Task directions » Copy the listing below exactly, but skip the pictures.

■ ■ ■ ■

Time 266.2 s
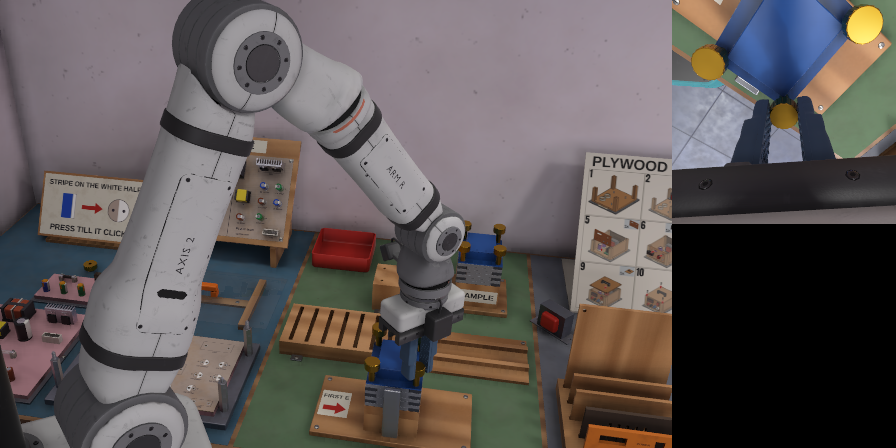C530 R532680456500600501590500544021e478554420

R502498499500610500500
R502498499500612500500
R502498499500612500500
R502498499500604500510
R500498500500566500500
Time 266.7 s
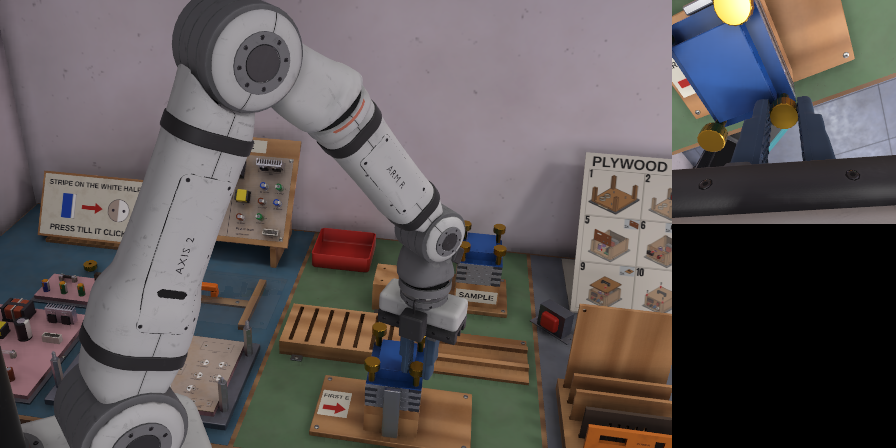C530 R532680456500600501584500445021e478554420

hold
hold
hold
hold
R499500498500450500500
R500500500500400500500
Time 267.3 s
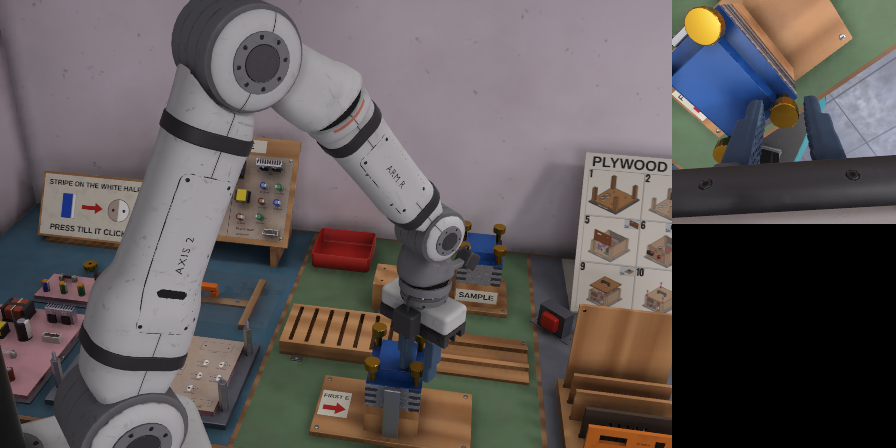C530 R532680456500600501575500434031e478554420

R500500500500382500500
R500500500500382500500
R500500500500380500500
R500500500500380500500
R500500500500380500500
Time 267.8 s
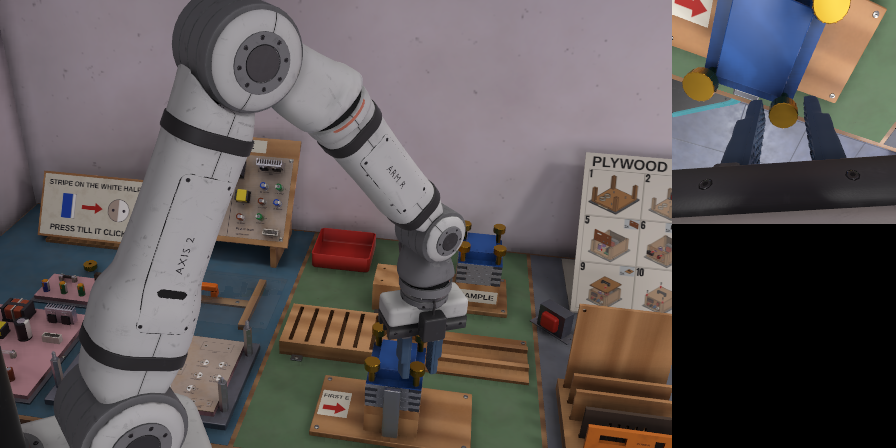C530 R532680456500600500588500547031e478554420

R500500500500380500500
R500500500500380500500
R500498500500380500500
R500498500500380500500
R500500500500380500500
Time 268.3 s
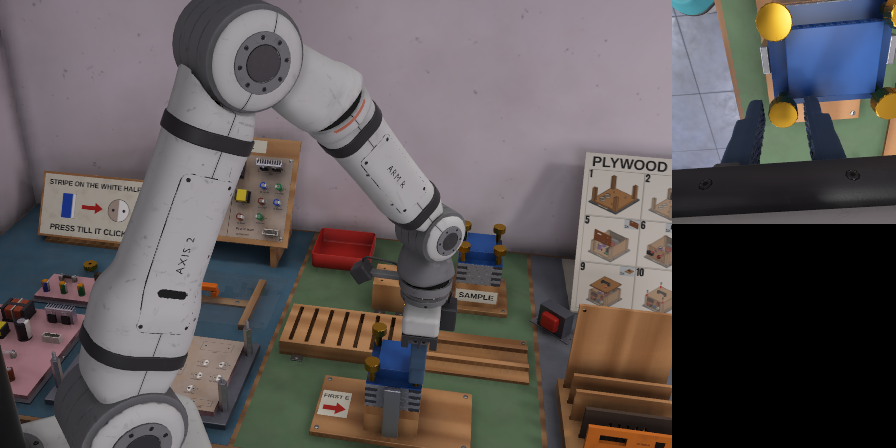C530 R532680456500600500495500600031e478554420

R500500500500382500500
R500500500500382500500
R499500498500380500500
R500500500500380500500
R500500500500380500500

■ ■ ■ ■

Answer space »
Time 266.2 s
C530 R532680456500600501590500544021e478554420

R502498499500610500500
R502498499500612500500
R502498499500612500500
R502498499500604500510
R500498500500566500500
Time 266.7 s
C530 R532680456500600501584500445021e478554420

hold
hold
hold
hold
R499500498500450500500
R500500500500400500500
Time 267.3 s
C530 R532680456500600501575500434031e478554420

R500500500500382500500
R500500500500382500500
R500500500500380500500
R500500500500380500500
R500500500500380500500
Time 267.8 s
C530 R532680456500600500588500547031e478554420

R500500500500380500500
R500500500500380500500
R500498500500380500500
R500498500500380500500
R500500500500380500500
Time 268.3 s
C530 R532680456500600500495500600031e478554420

R500500500500382500500
R500500500500382500500
R499500498500380500500
R500500500500380500500
R500500500500380500500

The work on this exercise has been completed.